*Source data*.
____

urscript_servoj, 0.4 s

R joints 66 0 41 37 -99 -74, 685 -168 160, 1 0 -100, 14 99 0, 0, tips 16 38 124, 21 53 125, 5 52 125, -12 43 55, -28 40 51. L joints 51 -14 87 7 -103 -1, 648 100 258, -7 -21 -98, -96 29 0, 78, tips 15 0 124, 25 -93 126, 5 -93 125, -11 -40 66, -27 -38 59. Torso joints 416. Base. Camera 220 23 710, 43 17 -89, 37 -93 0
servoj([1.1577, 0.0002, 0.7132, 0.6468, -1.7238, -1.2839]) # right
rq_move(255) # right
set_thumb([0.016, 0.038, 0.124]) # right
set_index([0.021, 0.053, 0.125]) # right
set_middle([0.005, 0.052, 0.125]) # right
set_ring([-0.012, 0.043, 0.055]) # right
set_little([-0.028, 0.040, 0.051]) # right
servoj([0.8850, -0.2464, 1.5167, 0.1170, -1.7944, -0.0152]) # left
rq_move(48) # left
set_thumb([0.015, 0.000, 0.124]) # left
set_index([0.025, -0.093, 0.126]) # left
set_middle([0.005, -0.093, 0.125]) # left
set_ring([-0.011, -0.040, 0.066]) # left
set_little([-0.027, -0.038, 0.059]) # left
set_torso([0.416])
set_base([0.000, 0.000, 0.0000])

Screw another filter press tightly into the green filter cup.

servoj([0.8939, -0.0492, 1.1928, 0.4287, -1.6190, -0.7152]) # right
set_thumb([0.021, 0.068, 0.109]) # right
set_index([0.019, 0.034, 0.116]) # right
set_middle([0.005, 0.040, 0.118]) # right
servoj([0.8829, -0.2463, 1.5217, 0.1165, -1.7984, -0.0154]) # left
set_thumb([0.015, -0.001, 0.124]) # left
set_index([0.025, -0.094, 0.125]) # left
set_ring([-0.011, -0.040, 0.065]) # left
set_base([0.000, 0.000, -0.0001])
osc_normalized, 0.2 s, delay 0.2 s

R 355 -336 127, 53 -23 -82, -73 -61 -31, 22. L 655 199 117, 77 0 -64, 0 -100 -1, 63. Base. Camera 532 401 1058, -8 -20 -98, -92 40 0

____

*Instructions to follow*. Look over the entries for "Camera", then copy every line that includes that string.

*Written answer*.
R joints 66 0 41 37 -99 -74, 685 -168 160, 1 0 -100, 14 99 0, 0, tips 16 38 124, 21 53 125, 5 52 125, -12 43 55, -28 40 51. L joints 51 -14 87 7 -103 -1, 648 100 258, -7 -21 -98, -96 29 0, 78, tips 15 0 124, 25 -93 126, 5 -93 125, -11 -40 66, -27 -38 59. Torso joints 416. Base. Camera 220 23 710, 43 17 -89, 37 -93 0
R 355 -336 127, 53 -23 -82, -73 -61 -31, 22. L 655 199 117, 77 0 -64, 0 -100 -1, 63. Base. Camera 532 401 1058, -8 -20 -98, -92 40 0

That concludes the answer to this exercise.